Strategy is about both the what and the how

When we put together our strategic plan for the children’s hospital four years ago we used a modification of the triple aim as a frame, expanding it to the quadruple aim a year or so later. Super Health for all children was established as our primary purpose and passion, Super Care was affirmed as a presupposition of being in the business of providing health care to children, and a Super Supportive Care Experience being what makes a children’s hospital different, would be what we would need to make us different from any local or regional competitors.  A year later we added the essential element of engagement of our colleagues, as well as the patients, families and communities we serve.  For our colleagues we felt that feeling joy and pride in their work was important.  We identified the 2 most important things as reliability in providing care and engagement of all those supporting, delivering and experiencing that care.

In our efforts to fully realize a children’s hospital we focused equally on what we would do and how we would do it.  For example, we chose as a frame for how we would achieve engagement and a super care experience child- and family-centered care and decided we would need a child-friendly environment and family support systems.  When it came to achieving reliability and super care we chose high-reliability principles and robust continuous quality improvement methods for the how .  We borrowed from the theories and philosophies of Deming and Covey, and the methods of Lean management.  We focused on how we would achieve our desired results more so on a daily basis than what those results were.   The best example of this is measuring safety behaviors and practices daily, while paying attention to the outcomes of hospital acquired conditions (e.g. days since last event) weekly.
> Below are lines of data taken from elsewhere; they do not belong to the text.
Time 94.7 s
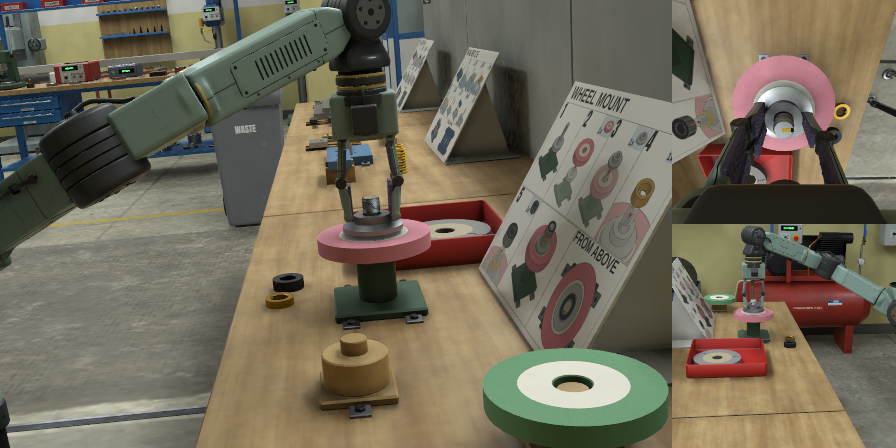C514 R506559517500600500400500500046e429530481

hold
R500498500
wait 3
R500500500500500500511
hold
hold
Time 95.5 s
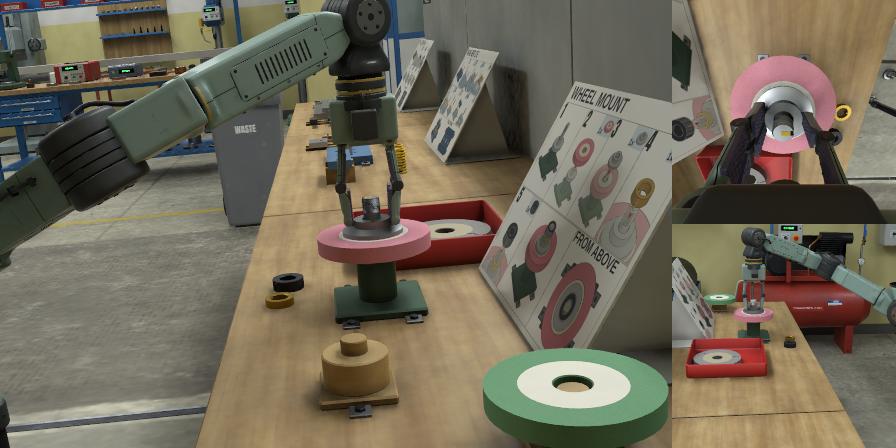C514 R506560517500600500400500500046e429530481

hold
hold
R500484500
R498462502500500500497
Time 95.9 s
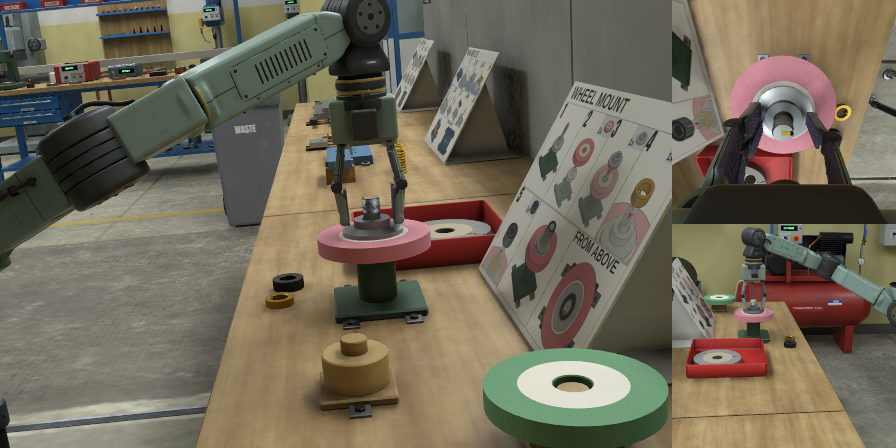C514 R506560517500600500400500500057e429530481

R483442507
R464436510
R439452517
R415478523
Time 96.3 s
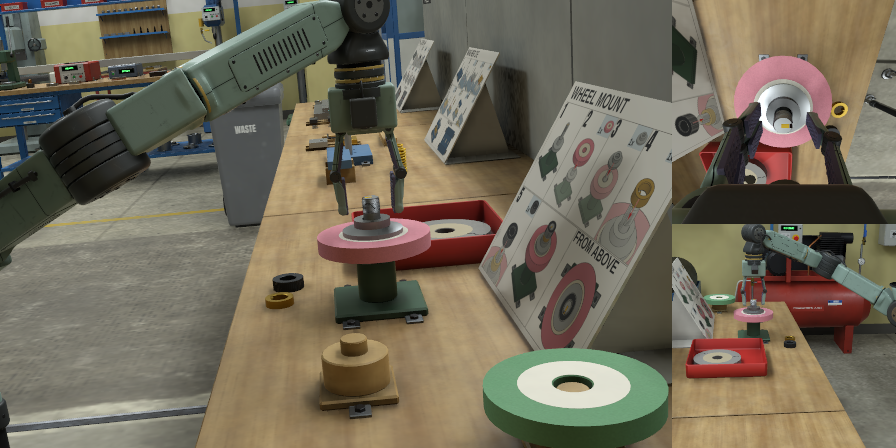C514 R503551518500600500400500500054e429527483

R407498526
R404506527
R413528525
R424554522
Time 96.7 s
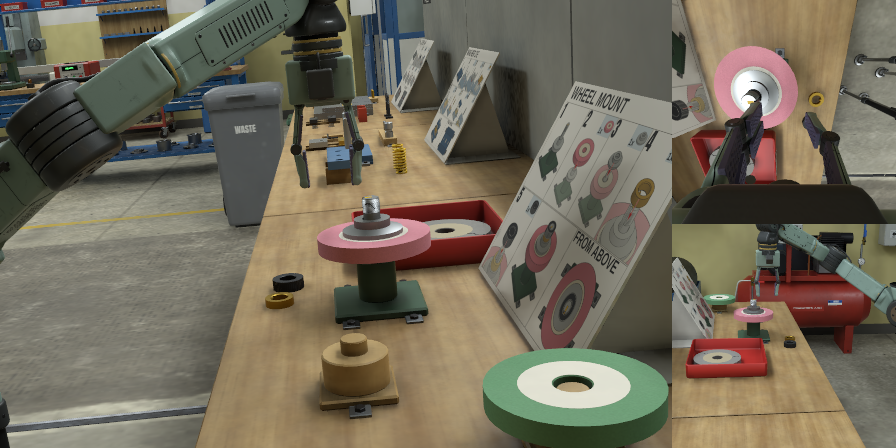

We developed a set of high-level guiding principles: transparency, collaboration, alignment, ownership for excellence and fiscal responsibility (aka efficiency).  After reliability and engagement, efficiency has become an essential management focus today, and yet to not pay attention to how that is achieved is to lose out on reliability and engagement.

Our strategic plan has been very successful, reaching most of our goals and milestones, and on time.  Our secret sauce comes down to disciplined improvement, relentless alignment and empowering accountability.  For a best practice conceptual frame for management we’ve used the Shingo model.

Our strategic measure of success, as well as our means to justify and secure what it would take to realize a children’s hospital, has been growth, including inpatient and outpatient, subspecialties and primary care.  We’ve realized growth through increasing our capacity through recruitment of more clinicians as well as improving the efficiency of our key processes, all along keeping front of mind that if we didn’t stick to our mantra of super care and a super supportive care experience, we wouldn’t gain the needed respect and awareness from the public.  Our growth has been consistent year to year and has exceeded our target of 10%.